Un bateau d’aide à Gaza encerclé par la marine israélienne


humanity

Le bateau a quitté Chypre lundi/hier, défiant la blocus de la marine israélienne.
Un bateau transportant 21 militants pro-palestiniens a été encerclé mardi en pleine mer par cinq navires de la marine israélienne pour l’empêcher d’atteindre la bande de Gaza, a indiqué le mouvement « Free Gaza » qui organise cette expédition.

Matériel médical, jouets, kits d’aide humanitaire
« Des bâtiments de guerre israéliens ont entouré le bateau et menacé d’ouvrir le feu s’il ne faisait pas demi-tour. Lorsque les activistes ont refusé de se laisser intimider, les forces d’occupation israéliennes ont commencé à brouiller leurs instruments de navigation », a affirmé le mouvement dans un communiqué.

Le bateau transportant du matériel médical, des jouets et des kits d’aide humanitaire est parti de Chypre lundi dans le but de dénoncer le blocus israélien imposé à la bande de Gaza depuis la prise de contrôle du Hamas islamiste en juillet 2007.

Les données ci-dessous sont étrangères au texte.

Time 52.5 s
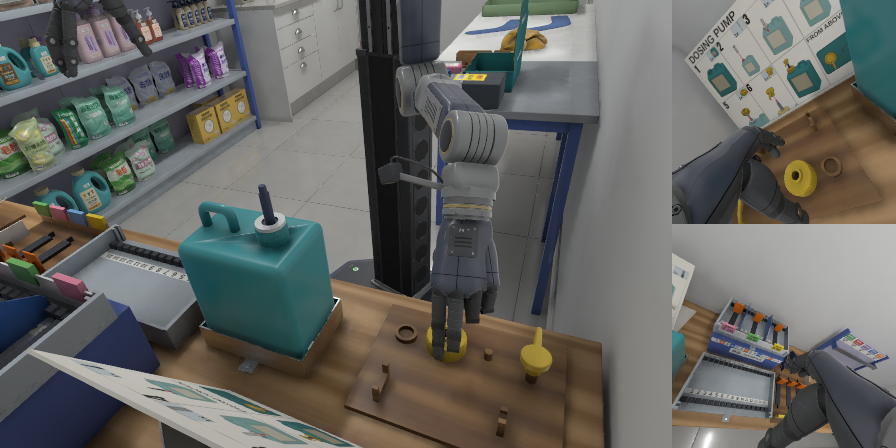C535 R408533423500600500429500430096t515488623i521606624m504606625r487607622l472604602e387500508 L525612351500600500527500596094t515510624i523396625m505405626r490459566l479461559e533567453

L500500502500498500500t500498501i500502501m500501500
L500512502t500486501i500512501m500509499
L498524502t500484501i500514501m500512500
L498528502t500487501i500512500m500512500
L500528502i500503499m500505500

Un prix Nobel de la paix à bord
Plusieurs expéditions du même ordre avaient été menées avec succès l’an dernier et avaient permis de remettre de l’aide aux habitants de Gaza. Mais une dernière tentative, à la mi-janvier, en pleine offensive de l’Etat hébreu dans le territoire palestinien, avait été repoussée par la marine israélienne.

Le bateau, sur lequel se trouvent des activistes de 11 nationalités dont la prix Nobel de la paix Mairead Maguire, devait accoster sur les côtes de la bande de Gaza mardi, après une trentaine d’heures de trajet.

Mensonge sur la destination du navire
Interrogé par l’AFP, un porte-parole du ministère israélien des Affaires étrangères, a indiqué que ce bateau n’avait pas le droit de pénétrer dans les eaux territoriales de la bande de Gaza, « car ses propriétaires ont menti en affirmant au départ que le port de destination était Port-Saïd » en Egypte.

« De plus, les eaux territoriales de la bande de Gaza, de même que toute l’enveloppe extérieure des frontières des territoires palestiniens, sont restées sous la seule responsabilité d’Israël aux termes des accords d’autonomie conclus en 1993 », a ajouté ce responsable.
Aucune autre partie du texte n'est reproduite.